Group of lakes in Maine, United States

A chain of three Jo-Mary Lakes along the border of Penobscot County and Piscataquis County drain into the Pemadumcook Chain of Lakes in the North Maine Woods. The flow sequence is from Upper Jo-Mary Lake into Middle Jo-Mary Lake and then through Lower Jo-Mary Lake into Pemadumcook Lake.

==Upper Jo-Mary Lake==
The upper lake has approximately the same surface area as the lower lake, but holds a larger volume of water. Johnston Brook drains Johnston Pond and Jo-Mary Pond into the west side of the lake; and Duck Brook drains Duck Pond into the north end of the lake. Upper Jo-Mary Stream drains from the eastern side of the upper lake into Turkey Tail Lake 1 mi to the northeast. The upper lake has a native population of lake trout, and has been stocked with brook trout and land-locked Atlantic salmon.
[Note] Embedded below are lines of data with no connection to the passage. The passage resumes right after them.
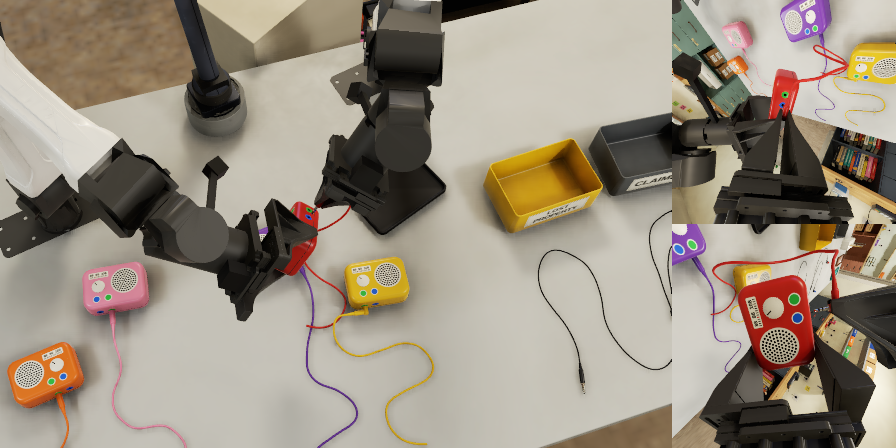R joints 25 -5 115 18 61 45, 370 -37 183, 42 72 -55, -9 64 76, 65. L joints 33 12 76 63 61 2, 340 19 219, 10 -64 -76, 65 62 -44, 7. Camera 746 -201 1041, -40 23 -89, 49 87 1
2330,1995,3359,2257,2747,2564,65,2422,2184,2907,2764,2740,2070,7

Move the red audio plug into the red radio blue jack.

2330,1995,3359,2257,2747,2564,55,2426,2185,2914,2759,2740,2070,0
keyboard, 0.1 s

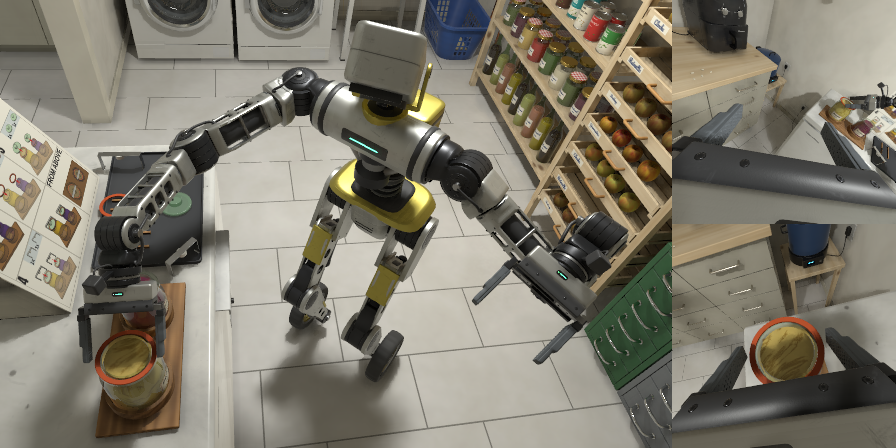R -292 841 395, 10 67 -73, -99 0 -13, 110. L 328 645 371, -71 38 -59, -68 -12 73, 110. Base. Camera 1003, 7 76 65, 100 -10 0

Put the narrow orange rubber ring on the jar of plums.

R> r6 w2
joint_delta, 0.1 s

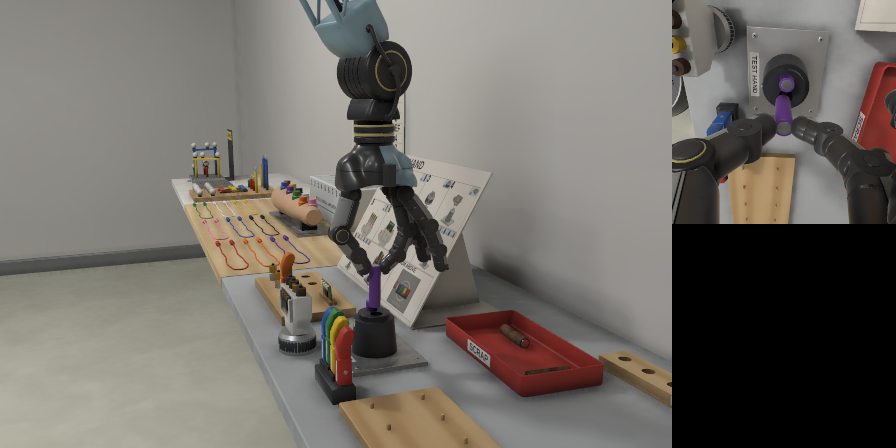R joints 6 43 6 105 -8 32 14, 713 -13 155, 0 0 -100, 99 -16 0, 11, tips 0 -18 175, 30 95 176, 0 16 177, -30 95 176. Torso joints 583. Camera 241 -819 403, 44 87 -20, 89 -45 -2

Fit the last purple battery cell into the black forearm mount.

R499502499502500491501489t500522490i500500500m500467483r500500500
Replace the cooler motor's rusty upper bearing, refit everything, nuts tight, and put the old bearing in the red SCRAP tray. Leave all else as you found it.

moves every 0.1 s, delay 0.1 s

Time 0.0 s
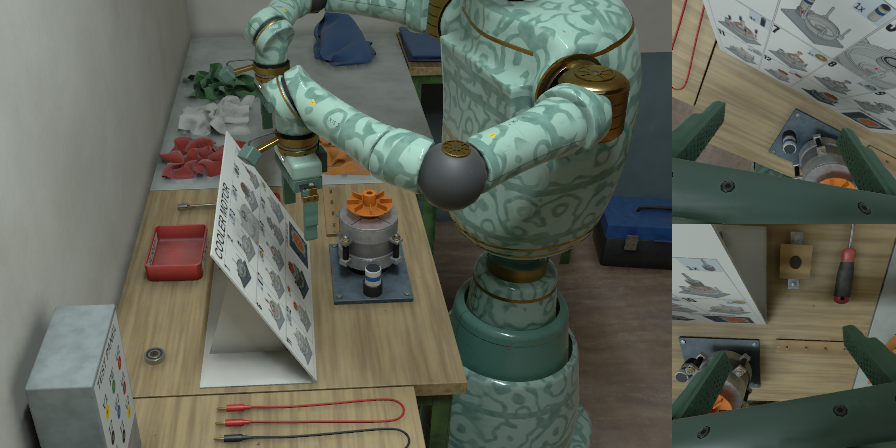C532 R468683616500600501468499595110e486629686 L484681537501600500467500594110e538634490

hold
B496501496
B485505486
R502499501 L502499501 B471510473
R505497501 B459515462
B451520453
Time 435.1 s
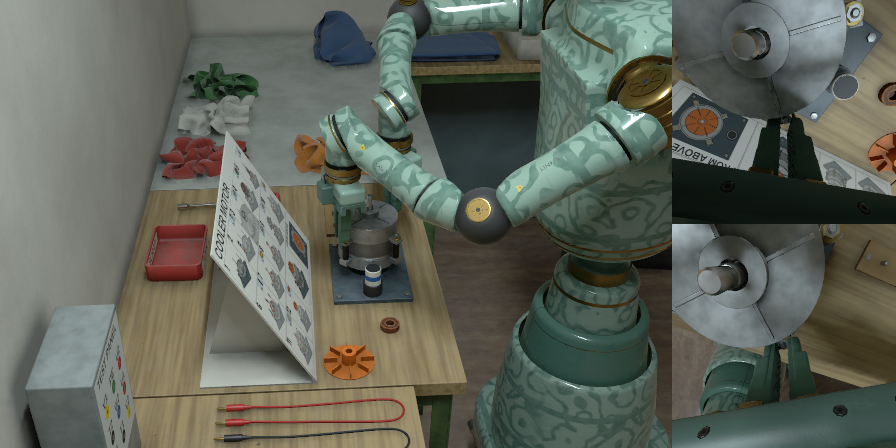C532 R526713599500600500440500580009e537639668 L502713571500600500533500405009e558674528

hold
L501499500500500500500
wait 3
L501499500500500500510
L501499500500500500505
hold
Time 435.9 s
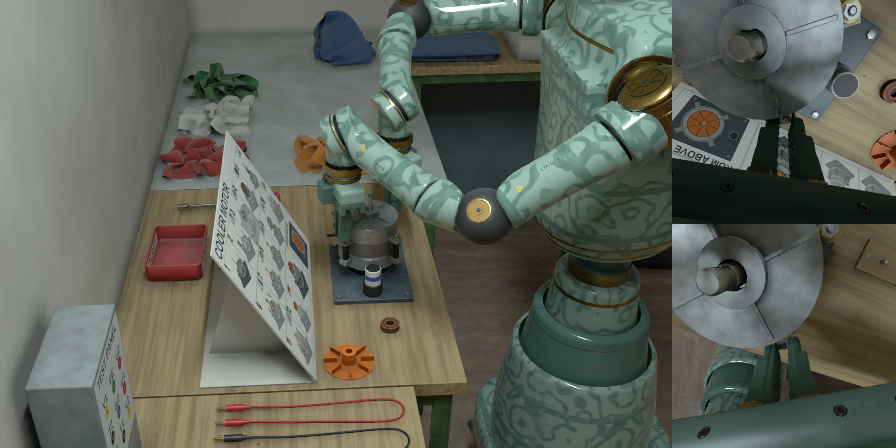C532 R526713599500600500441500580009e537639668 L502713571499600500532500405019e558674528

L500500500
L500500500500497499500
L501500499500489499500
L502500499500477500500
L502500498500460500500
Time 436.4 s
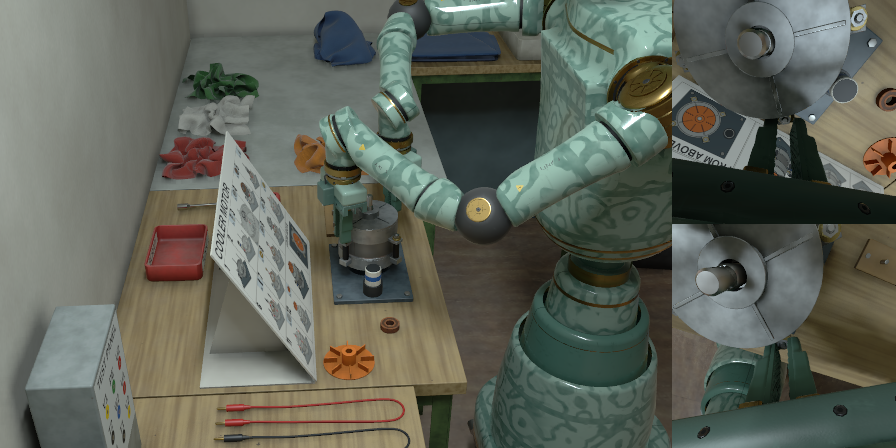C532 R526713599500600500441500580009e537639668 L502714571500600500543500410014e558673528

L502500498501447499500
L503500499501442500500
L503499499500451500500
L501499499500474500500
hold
Rainbow smelt and white perch have been introduced to the lake.

==Middle Jo-Mary Lake==
The middle lake is the smallest of the three, although connected with Turkey Tail Lake to the southeast at the same level through two narrow necks on either side of a large island. Upper Jo-Mary Stream flows from the upper lake into Turkey Tail Lake. The northern end of the middle lake flows through a narrow neck into the southeastern corner of the lower lake at the same level. The shallow water of the middle lake becomes too warm for trout during the summer months, but the lake supports a population of chain pickerel and white perch.

==Lower Jo-Mary Lake==
In addition to drainage from the upper and middle lakes to the south, the lower lake receives drainage from the west through the Cooper Brook Deadwater. Leavitt Pond, Henderson Pond, and Mud Pond drain to the deadwater through Mud Brook; while Rocky Pond, Crawford Pond, Church Pond, and Cooper Pond drain through Cooper Brook. The Appalachian Trail follows Cooper Brook from Crawford Pond to the deadwater and thence follows the shoreline along the western end of the lower lake. The northeast corner of the lower lake overflows into the south side of Pemadumcook Lake only a few hundred yards (or metres) to the north. Native populations of lake trout, brook trout, and land-locked Atlantic salmon receive comparatively light angling pressure because there is no motor vehicle road to the lower lake.